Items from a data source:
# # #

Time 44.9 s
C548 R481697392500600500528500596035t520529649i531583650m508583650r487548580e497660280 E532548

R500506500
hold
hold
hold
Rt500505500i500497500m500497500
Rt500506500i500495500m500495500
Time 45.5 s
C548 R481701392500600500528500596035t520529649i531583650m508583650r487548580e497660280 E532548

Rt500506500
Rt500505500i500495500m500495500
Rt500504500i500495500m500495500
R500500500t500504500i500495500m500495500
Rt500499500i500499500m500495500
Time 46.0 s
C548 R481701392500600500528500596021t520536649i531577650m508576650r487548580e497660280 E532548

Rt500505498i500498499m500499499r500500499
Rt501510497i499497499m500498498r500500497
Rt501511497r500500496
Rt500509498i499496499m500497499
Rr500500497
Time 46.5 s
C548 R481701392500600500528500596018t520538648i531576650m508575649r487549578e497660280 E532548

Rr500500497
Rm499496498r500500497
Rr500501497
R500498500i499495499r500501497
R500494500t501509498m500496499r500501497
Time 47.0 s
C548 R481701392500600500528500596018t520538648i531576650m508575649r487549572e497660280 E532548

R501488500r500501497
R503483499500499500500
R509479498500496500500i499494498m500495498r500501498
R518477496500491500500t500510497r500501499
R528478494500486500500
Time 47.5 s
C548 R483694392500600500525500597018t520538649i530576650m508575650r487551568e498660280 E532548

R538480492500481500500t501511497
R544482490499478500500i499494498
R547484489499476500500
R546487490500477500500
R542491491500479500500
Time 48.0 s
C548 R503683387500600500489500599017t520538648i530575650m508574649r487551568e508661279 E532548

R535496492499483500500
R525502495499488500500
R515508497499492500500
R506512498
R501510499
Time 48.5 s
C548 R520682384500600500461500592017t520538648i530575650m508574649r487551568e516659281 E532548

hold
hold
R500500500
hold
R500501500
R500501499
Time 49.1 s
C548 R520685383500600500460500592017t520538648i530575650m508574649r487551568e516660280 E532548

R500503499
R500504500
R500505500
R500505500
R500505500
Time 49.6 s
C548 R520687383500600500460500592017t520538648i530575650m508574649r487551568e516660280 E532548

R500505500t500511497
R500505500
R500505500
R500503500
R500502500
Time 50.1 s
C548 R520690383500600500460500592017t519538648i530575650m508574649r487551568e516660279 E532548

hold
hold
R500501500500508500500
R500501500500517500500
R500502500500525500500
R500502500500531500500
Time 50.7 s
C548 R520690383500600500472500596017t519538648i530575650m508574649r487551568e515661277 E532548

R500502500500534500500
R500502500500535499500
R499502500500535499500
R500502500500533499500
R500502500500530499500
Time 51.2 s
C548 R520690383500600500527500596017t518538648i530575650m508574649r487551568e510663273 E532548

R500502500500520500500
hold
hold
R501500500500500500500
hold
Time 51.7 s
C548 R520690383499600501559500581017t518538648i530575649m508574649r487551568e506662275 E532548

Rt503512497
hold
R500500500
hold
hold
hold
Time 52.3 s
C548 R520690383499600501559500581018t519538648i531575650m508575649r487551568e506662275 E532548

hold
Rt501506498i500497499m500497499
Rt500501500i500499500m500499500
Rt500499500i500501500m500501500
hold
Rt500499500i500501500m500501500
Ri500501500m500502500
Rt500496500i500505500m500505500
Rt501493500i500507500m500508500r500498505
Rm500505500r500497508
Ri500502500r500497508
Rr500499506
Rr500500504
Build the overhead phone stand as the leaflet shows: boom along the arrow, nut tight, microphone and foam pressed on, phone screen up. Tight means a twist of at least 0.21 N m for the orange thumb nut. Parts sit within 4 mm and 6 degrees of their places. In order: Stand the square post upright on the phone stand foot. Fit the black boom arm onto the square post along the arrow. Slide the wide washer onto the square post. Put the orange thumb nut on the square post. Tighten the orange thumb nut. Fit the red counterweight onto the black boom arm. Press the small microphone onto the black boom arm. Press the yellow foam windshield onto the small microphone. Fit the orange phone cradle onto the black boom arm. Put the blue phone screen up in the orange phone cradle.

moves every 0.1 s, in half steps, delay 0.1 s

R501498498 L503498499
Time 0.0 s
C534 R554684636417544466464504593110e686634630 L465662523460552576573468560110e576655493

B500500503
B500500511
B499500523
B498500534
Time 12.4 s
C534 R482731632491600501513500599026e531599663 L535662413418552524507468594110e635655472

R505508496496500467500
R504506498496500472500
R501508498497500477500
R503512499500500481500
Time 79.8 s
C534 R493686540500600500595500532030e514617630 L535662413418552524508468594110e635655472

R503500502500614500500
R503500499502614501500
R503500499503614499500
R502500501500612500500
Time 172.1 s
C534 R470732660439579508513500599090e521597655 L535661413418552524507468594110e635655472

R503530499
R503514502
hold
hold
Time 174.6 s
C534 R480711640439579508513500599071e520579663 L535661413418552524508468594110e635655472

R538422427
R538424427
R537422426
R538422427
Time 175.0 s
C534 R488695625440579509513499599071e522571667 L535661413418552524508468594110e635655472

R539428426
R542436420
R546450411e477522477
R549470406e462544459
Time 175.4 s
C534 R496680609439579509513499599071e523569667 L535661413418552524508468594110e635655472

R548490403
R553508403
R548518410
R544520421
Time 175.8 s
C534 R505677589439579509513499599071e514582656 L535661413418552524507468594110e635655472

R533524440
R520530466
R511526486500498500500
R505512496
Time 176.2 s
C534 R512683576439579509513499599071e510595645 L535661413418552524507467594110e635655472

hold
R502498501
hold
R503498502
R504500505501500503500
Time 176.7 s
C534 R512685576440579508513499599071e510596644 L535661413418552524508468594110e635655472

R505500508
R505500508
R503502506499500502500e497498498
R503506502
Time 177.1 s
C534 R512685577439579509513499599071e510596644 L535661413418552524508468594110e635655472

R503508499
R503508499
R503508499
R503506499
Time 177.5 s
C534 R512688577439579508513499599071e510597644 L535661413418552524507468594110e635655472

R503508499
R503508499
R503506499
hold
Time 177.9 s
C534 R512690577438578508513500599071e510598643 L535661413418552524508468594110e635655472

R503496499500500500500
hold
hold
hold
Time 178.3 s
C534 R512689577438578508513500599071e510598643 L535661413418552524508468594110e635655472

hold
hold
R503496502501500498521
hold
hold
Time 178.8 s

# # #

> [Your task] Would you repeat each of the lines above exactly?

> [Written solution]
Time 44.9 s
C548 R481697392500600500528500596035t520529649i531583650m508583650r487548580e497660280 E532548

R500506500
hold
hold
hold
Rt500505500i500497500m500497500
Rt500506500i500495500m500495500
Time 45.5 s
C548 R481701392500600500528500596035t520529649i531583650m508583650r487548580e497660280 E532548

Rt500506500
Rt500505500i500495500m500495500
Rt500504500i500495500m500495500
R500500500t500504500i500495500m500495500
Rt500499500i500499500m500495500
Time 46.0 s
C548 R481701392500600500528500596021t520536649i531577650m508576650r487548580e497660280 E532548

Rt500505498i500498499m500499499r500500499
Rt501510497i499497499m500498498r500500497
Rt501511497r500500496
Rt500509498i499496499m500497499
Rr500500497
Time 46.5 s
C548 R481701392500600500528500596018t520538648i531576650m508575649r487549578e497660280 E532548

Rr500500497
Rm499496498r500500497
Rr500501497
R500498500i499495499r500501497
R500494500t501509498m500496499r500501497
Time 47.0 s
C548 R481701392500600500528500596018t520538648i531576650m508575649r487549572e497660280 E532548

R501488500r500501497
R503483499500499500500
R509479498500496500500i499494498m500495498r500501498
R518477496500491500500t500510497r500501499
R528478494500486500500
Time 47.5 s
C548 R483694392500600500525500597018t520538649i530576650m508575650r487551568e498660280 E532548

R538480492500481500500t501511497
R544482490499478500500i499494498
R547484489499476500500
R546487490500477500500
R542491491500479500500
Time 48.0 s
C548 R503683387500600500489500599017t520538648i530575650m508574649r487551568e508661279 E532548

R535496492499483500500
R525502495499488500500
R515508497499492500500
R506512498
R501510499
Time 48.5 s
C548 R520682384500600500461500592017t520538648i530575650m508574649r487551568e516659281 E532548

hold
hold
R500500500
hold
R500501500
R500501499
Time 49.1 s
C548 R520685383500600500460500592017t520538648i530575650m508574649r487551568e516660280 E532548

R500503499
R500504500
R500505500
R500505500
R500505500
Time 49.6 s
C548 R520687383500600500460500592017t520538648i530575650m508574649r487551568e516660280 E532548

R500505500t500511497
R500505500
R500505500
R500503500
R500502500
Time 50.1 s
C548 R520690383500600500460500592017t519538648i530575650m508574649r487551568e516660279 E532548

hold
hold
R500501500500508500500
R500501500500517500500
R500502500500525500500
R500502500500531500500
Time 50.7 s
C548 R520690383500600500472500596017t519538648i530575650m508574649r487551568e515661277 E532548

R500502500500534500500
R500502500500535499500
R499502500500535499500
R500502500500533499500
R500502500500530499500
Time 51.2 s
C548 R520690383500600500527500596017t518538648i530575650m508574649r487551568e510663273 E532548

R500502500500520500500
hold
hold
R501500500500500500500
hold
Time 51.7 s
C548 R520690383499600501559500581017t518538648i530575649m508574649r487551568e506662275 E532548

Rt503512497
hold
R500500500
hold
hold
hold
Time 52.3 s
C548 R520690383499600501559500581018t519538648i531575650m508575649r487551568e506662275 E532548

hold
Rt501506498i500497499m500497499
Rt500501500i500499500m500499500
Rt500499500i500501500m500501500
hold
Rt500499500i500501500m500501500
Ri500501500m500502500
Rt500496500i500505500m500505500
Rt501493500i500507500m500508500r500498505
Rm500505500r500497508
Ri500502500r500497508
Rr500499506
Rr500500504
Build the overhead phone stand as the leaflet shows: boom along the arrow, nut tight, microphone and foam pressed on, phone screen up. Tight means a twist of at least 0.21 N m for the orange thumb nut. Parts sit within 4 mm and 6 degrees of their places. In order: Stand the square post upright on the phone stand foot. Fit the black boom arm onto the square post along the arrow. Slide the wide washer onto the square post. Put the orange thumb nut on the square post. Tighten the orange thumb nut. Fit the red counterweight onto the black boom arm. Press the small microphone onto the black boom arm. Press the yellow foam windshield onto the small microphone. Fit the orange phone cradle onto the black boom arm. Put the blue phone screen up in the orange phone cradle.

moves every 0.1 s, in half steps, delay 0.1 s

R501498498 L503498499
Time 0.0 s
C534 R554684636417544466464504593110e686634630 L465662523460552576573468560110e576655493

B500500503
B500500511
B499500523
B498500534
Time 12.4 s
C534 R482731632491600501513500599026e531599663 L535662413418552524507468594110e635655472

R505508496496500467500
R504506498496500472500
R501508498497500477500
R503512499500500481500
Time 79.8 s
C534 R493686540500600500595500532030e514617630 L535662413418552524508468594110e635655472

R503500502500614500500
R503500499502614501500
R503500499503614499500
R502500501500612500500
Time 172.1 s
C534 R470732660439579508513500599090e521597655 L535661413418552524507468594110e635655472

R503530499
R503514502
hold
hold
Time 174.6 s
C534 R480711640439579508513500599071e520579663 L535661413418552524508468594110e635655472

R538422427
R538424427
R537422426
R538422427
Time 175.0 s
C534 R488695625440579509513499599071e522571667 L535661413418552524508468594110e635655472

R539428426
R542436420
R546450411e477522477
R549470406e462544459
Time 175.4 s
C534 R496680609439579509513499599071e523569667 L535661413418552524508468594110e635655472

R548490403
R553508403
R548518410
R544520421
Time 175.8 s
C534 R505677589439579509513499599071e514582656 L535661413418552524507468594110e635655472

R533524440
R520530466
R511526486500498500500
R505512496
Time 176.2 s
C534 R512683576439579509513499599071e510595645 L535661413418552524507467594110e635655472

hold
R502498501
hold
R503498502
R504500505501500503500
Time 176.7 s
C534 R512685576440579508513499599071e510596644 L535661413418552524508468594110e635655472

R505500508
R505500508
R503502506499500502500e497498498
R503506502
Time 177.1 s
C534 R512685577439579509513499599071e510596644 L535661413418552524508468594110e635655472

R503508499
R503508499
R503508499
R503506499
Time 177.5 s
C534 R512688577439579508513499599071e510597644 L535661413418552524507468594110e635655472

R503508499
R503508499
R503506499
hold
Time 177.9 s
C534 R512690577438578508513500599071e510598643 L535661413418552524508468594110e635655472

R503496499500500500500
hold
hold
hold
Time 178.3 s
C534 R512689577438578508513500599071e510598643 L535661413418552524508468594110e635655472

hold
hold
R503496502501500498521
hold
hold
Time 178.8 s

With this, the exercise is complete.